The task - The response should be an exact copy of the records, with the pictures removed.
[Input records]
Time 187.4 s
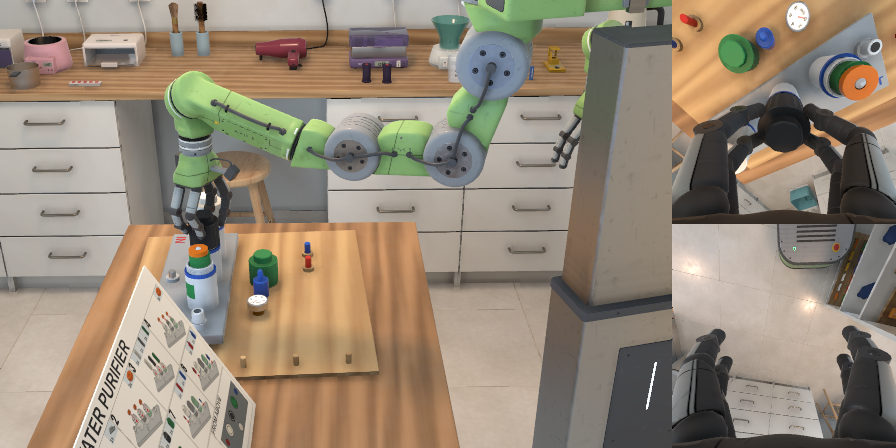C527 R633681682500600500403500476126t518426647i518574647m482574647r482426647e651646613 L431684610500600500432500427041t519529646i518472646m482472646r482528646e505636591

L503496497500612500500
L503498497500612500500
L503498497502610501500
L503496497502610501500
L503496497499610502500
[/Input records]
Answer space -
Time 187.4 s
C527 R633681682500600500403500476126t518426647i518574647m482574647r482426647e651646613 L431684610500600500432500427041t519529646i518472646m482472646r482528646e505636591

L503496497500612500500
L503498497500612500500
L503498497502610501500
L503496497502610501500
L503496497499610502500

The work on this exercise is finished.